Two worlds: chat apps vs. action apps
Most teams build “chat apps” and call them agents. Action apps are different. If the system can change state in the real world—create invoices, modify infrastructure, message customers—you need controls that look like classic production software controls.
- Identity: every action tied to a user, service account, or delegated token
- Authorization: explicit permission checks per tool
- Audit: immutable logs of prompts, retrieved context, tool calls, results
- Rate limiting: per user, per tool, per workflow
- Human gates: approval steps for high-risk actions
Table 2: Production checklist for LLM-in-the-loop systems (what to implement before you scale usage)
| Area | Minimum bar | Good | Strong |
|---|---|---|---|
| Outputs | Structured JSON for any action | Schema validation + retries | Versioned contracts per tool + compatibility tests |
| State | Server-side state store | Idempotency keys for tool calls | Durable workflows (Temporal / Step Functions) + replay |
| Observability | Request logs | Traces for prompt → retrieval → tool calls | OpenTelemetry integration + redaction + retention policy |
| Quality | Golden test prompts | Automated eval harness (e.g., OpenAI Evals) | Task-specific evals + regression gates in CI |
| Governance | Basic PII redaction | Per-tool authorization + allowlists | Policy-as-code + human approval for risky transitions |
A prediction worth building around: “model choice” stops being a strategy
In 2023–2025, picking a model looked like strategy because capability jumps were visible to end users. By 2026, the difference between “usable” and “best” models matters less than whether your system is governable. Buyers will assume models improve. They won’t assume your workflows are safe.

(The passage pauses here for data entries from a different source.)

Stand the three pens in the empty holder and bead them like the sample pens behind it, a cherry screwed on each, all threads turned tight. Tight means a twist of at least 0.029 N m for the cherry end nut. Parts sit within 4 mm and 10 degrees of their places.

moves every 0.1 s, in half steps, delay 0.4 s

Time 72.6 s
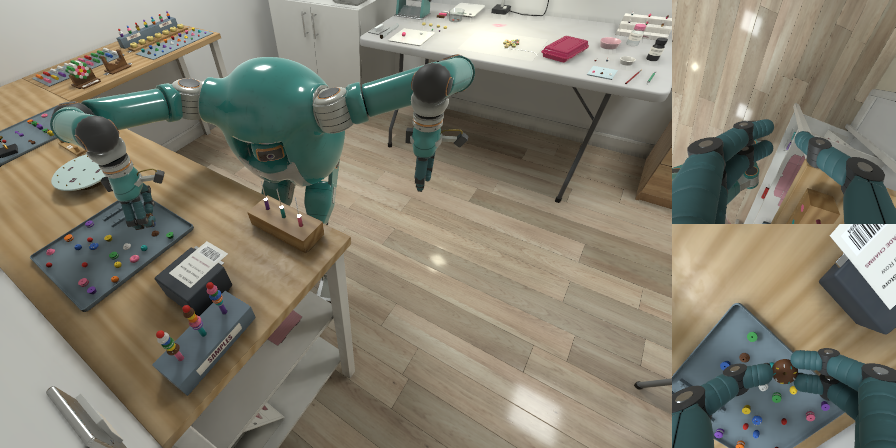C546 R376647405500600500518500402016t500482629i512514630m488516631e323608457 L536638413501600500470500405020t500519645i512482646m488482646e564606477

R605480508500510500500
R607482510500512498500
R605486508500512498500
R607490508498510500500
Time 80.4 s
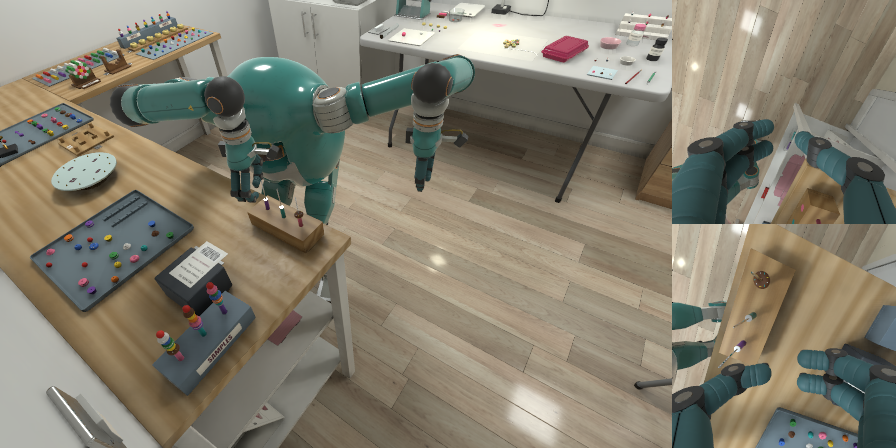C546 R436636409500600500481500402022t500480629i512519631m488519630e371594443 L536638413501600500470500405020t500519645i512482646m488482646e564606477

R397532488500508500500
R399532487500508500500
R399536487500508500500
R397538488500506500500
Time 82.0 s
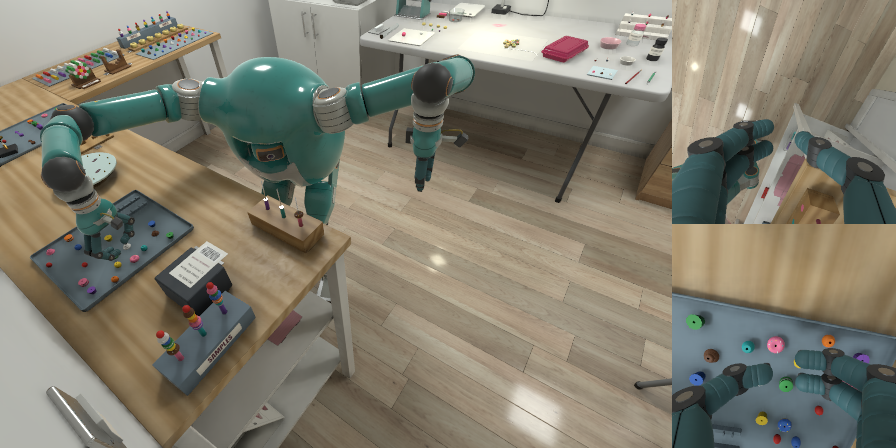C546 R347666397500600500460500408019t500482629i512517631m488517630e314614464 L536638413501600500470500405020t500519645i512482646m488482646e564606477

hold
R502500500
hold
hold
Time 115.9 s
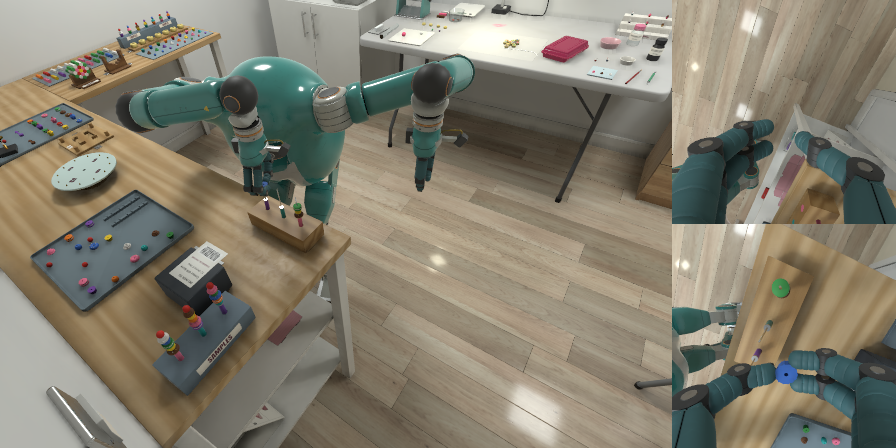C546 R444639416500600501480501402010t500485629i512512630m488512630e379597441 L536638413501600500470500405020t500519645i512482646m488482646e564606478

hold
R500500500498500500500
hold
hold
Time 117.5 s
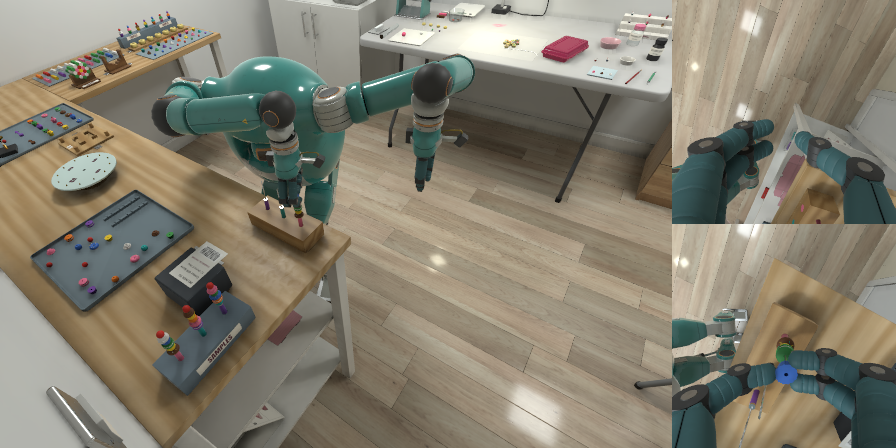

That’s why the real platform war is shifting toward the control plane: who gives operators the best tracing, evals, policy enforcement, and cost controls. Cloud vendors (AWS, Microsoft, Google) are structurally advantaged here because they already own identity, logging, and governance primitives. The model labs are racing to catch up with enterprise features. Open-source will keep winning where you need inspectability and custom control, but it will cost you operational burden.
So the action item isn’t “pick the right model.” It’s this: write down your system invariants and build the smallest enforcement layer that makes them true even if the model behaves badly. Then wire evals into CI so you can change prompts, retrieval, or models without praying.
A concrete next action
Pick one workflow where your LLM can cause real damage (emails, tickets, refunds, infra changes). Add (1) a typed tool contract, (2) schema validation, (3) an immutable audit log, and (4) a “deny by default” permission check. If that sounds like too much work, your agent isn’t ready to take actions.
Sit with one question before you ship your next “agent”: if a regulator, customer, or incident reviewer asked “why did the system do that?”, do you have an answer that isn’t “the model decided”?